CNN is promoting an online service that connects women to unregulated pharmaceutical services that provide abortion medication, often from overseas markets, in the mail.

What happened?

On Tuesday, CNN host Poppy Harlow interviewed Elisa Wells, co-founder of Plan C, who encouraged women to use her services to procure pills for what she called "self-managed abortion."

"We have been testing websites that offer pills by mail for about five years now. We have purchased from them. We regularly purchase from them using mystery shoppers," Wells admitted.

The Washington Free Beacon described the service as an "illegal practice that skirts federal regulations." The Food and Drug Administration, which has approved a two-pill regime for chemical abortion, says chemical abortion medication must be prescribed by an authorized health care provider, though it does not have to be in person.

CNN Promotes Illegal Abortion Schemewww.youtube.com

Shockingly, Wells even suggested that women skirt FDA guidance, which directs any woman who uses abortion medication to undergo a follow-up visit with their physician.

"Most people can tell if they're no longer pregnant and if they're not having any bleeding issues, there's really no reason for it," Wells said of the FDA-advised follow-up visit. "If you ask clinic providers, they will say that a lot of people are not coming in. They don't need them.

"There's no information that the clinician needs to have. They do not need to know that you've taken abortion pills in order to provide safe follow-up treatment," Wells later added.

When Harlow pressed Wells about the importance of being honest with doctors, Wells doubled down.

"In an ideal world, of course, we would want people to be fully transparent with their providers. But we are not in an ideal world right now," Wells said.

The Washington Free Beacon explained why disclosing whether one has taken abortion medication is important:

[A] recent Charlotte Lozier Institute study showed that women who failed to disclose they took abortion pills during an emergency room visit averaged more than three in-patient hospital admissions to treat subsequent complications—a 78 percent higher rate than women who did disclose.
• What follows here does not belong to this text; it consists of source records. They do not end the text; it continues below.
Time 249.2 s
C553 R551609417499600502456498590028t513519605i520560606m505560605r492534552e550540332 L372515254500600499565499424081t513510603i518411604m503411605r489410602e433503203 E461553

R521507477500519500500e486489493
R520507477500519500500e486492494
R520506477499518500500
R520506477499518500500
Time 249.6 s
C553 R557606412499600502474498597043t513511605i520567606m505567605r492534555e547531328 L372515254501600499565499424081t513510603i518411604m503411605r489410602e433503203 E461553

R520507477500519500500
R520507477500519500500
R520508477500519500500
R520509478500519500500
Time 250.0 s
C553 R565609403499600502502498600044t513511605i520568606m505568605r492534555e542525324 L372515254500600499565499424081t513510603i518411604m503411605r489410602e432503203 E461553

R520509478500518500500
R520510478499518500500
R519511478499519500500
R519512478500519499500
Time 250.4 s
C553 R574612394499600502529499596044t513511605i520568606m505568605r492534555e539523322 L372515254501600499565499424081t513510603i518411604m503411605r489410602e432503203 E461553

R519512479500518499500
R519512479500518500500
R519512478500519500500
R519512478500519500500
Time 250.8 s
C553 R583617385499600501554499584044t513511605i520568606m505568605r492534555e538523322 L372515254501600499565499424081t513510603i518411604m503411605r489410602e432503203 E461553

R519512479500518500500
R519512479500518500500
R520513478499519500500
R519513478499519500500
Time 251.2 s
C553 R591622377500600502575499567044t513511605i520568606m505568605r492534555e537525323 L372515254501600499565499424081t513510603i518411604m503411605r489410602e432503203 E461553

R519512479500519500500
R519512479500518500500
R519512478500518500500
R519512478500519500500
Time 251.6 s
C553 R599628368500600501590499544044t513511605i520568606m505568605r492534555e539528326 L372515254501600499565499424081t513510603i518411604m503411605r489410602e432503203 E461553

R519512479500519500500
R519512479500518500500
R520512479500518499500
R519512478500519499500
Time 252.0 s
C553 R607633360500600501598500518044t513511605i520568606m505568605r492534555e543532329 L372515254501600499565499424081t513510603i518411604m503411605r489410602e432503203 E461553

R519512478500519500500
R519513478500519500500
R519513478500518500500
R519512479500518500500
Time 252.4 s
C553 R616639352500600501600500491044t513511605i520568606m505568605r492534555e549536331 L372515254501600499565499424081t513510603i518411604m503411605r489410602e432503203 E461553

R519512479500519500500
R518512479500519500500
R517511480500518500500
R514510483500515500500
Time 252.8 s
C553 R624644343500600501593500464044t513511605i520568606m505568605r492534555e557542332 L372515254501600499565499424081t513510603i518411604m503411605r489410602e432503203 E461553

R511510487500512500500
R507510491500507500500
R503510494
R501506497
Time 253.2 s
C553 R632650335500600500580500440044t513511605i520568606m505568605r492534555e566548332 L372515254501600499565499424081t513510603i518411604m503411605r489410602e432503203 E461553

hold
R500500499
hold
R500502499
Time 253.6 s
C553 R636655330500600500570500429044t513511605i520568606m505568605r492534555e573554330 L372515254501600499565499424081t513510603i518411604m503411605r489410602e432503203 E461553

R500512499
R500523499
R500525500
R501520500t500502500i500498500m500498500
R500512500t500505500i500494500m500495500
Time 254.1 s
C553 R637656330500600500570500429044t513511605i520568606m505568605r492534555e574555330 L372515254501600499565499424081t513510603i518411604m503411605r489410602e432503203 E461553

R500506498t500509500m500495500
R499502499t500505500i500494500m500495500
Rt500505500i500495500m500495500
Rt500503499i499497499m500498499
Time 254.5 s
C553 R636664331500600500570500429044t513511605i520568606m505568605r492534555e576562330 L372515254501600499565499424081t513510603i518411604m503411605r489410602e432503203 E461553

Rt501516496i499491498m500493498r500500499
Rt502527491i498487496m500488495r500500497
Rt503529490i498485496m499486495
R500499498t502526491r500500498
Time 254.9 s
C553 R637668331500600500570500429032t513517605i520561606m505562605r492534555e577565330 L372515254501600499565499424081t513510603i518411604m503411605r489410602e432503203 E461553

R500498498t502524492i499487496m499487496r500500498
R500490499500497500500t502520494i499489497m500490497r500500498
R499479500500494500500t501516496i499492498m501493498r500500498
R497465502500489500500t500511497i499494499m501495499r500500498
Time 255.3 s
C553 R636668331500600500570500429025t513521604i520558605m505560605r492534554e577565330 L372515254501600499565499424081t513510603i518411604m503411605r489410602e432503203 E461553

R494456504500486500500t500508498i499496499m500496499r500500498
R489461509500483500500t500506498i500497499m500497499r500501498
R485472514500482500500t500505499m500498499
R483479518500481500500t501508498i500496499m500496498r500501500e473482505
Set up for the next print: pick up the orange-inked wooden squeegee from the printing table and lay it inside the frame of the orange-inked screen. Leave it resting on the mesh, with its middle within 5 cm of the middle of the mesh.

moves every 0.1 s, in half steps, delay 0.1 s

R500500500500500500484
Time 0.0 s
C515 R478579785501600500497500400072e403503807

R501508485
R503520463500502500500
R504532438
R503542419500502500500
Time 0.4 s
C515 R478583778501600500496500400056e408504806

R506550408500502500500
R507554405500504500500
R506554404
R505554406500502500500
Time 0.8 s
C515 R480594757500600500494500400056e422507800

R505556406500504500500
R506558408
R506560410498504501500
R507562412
Tessa Longbons, a senior research associate at the institute, said groups such as Plan C overlook this data because they value advocacy over science.

"Women deserve to know the facts about the abortion pill, and unfortunately, they won't find them in this CNN interview," Longbons told the Washington Free Beacon. "Mailing women abortion pills with no medical oversight is literally playing games with a woman's health."

Aid Access, another organization that ships women abortion medication, is also continuing operations in the U.S., despite receiving a cease-and-desist letter from the FDA in 2019, CNBC reported.

That organization uses European doctors and an Indian pharmacy to distribute abortion medication.